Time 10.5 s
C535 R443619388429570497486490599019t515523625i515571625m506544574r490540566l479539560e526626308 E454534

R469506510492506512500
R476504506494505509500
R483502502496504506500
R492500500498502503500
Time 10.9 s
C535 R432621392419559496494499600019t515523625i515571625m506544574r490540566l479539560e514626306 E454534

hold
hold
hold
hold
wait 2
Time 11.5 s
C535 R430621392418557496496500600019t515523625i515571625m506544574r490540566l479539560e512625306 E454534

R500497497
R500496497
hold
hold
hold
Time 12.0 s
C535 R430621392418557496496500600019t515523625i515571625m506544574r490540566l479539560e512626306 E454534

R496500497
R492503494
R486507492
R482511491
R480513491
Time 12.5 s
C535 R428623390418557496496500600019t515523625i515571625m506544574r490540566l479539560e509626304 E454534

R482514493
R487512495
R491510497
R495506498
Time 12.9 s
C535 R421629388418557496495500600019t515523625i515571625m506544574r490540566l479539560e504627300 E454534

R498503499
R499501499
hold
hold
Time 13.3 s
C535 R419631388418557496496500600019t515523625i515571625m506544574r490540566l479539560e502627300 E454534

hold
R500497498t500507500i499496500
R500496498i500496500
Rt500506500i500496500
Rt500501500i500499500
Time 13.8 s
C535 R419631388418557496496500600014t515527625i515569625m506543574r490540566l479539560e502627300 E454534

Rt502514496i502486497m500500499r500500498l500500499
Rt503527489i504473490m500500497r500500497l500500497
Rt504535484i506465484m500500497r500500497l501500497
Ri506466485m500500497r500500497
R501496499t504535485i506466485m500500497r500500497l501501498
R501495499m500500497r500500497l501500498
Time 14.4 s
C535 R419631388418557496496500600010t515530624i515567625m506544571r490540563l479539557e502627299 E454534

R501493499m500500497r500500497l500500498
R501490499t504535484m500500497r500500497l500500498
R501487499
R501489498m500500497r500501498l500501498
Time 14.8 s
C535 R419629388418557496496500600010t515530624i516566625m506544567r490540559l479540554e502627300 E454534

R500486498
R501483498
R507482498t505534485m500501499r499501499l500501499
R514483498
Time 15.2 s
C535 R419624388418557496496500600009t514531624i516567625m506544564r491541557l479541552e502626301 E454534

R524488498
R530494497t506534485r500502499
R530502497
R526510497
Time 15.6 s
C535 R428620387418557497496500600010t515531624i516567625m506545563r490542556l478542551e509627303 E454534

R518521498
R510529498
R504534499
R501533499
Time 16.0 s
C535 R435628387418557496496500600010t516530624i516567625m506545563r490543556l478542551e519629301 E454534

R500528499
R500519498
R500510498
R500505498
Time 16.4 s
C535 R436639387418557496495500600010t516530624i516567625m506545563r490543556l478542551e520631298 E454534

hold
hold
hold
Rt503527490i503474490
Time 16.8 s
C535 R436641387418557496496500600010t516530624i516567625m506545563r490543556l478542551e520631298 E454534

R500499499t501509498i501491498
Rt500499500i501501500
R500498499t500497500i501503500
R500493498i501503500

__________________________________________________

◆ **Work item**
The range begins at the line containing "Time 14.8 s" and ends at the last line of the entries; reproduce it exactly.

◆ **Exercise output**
Time 14.8 s
C535 R419629388418557496496500600010t515530624i516566625m506544567r490540559l479540554e502627300 E454534

R500486498
R501483498
R507482498t505534485m500501499r499501499l500501499
R514483498
Time 15.2 s
C535 R419624388418557496496500600009t514531624i516567625m506544564r491541557l479541552e502626301 E454534

R524488498
R530494497t506534485r500502499
R530502497
R526510497
Time 15.6 s
C535 R428620387418557497496500600010t515531624i516567625m506545563r490542556l478542551e509627303 E454534

R518521498
R510529498
R504534499
R501533499
Time 16.0 s
C535 R435628387418557496496500600010t516530624i516567625m506545563r490543556l478542551e519629301 E454534

R500528499
R500519498
R500510498
R500505498
Time 16.4 s
C535 R436639387418557496495500600010t516530624i516567625m506545563r490543556l478542551e520631298 E454534

hold
hold
hold
Rt503527490i503474490
Time 16.8 s
C535 R436641387418557496496500600010t516530624i516567625m506545563r490543556l478542551e520631298 E454534

R500499499t501509498i501491498
Rt500499500i501501500
R500498499t500497500i501503500
R500493498i501503500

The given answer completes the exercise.